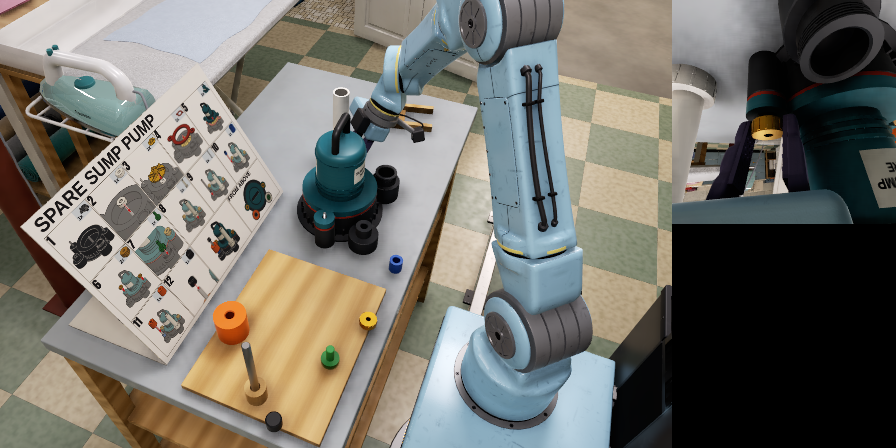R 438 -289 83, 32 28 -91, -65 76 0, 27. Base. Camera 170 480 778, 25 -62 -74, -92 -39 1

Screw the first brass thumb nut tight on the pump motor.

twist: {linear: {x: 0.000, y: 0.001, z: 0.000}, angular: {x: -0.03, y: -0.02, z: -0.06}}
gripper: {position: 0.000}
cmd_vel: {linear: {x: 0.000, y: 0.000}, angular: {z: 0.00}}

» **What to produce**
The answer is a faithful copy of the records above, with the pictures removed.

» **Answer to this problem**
R 438 -289 83, 32 28 -91, -65 76 0, 27. Base. Camera 170 480 778, 25 -62 -74, -92 -39 1

Screw the first brass thumb nut tight on the pump motor.

twist: {linear: {x: 0.000, y: 0.001, z: 0.000}, angular: {x: -0.03, y: -0.02, z: -0.06}}
gripper: {position: 0.000}
cmd_vel: {linear: {x: 0.000, y: 0.000}, angular: {z: 0.00}}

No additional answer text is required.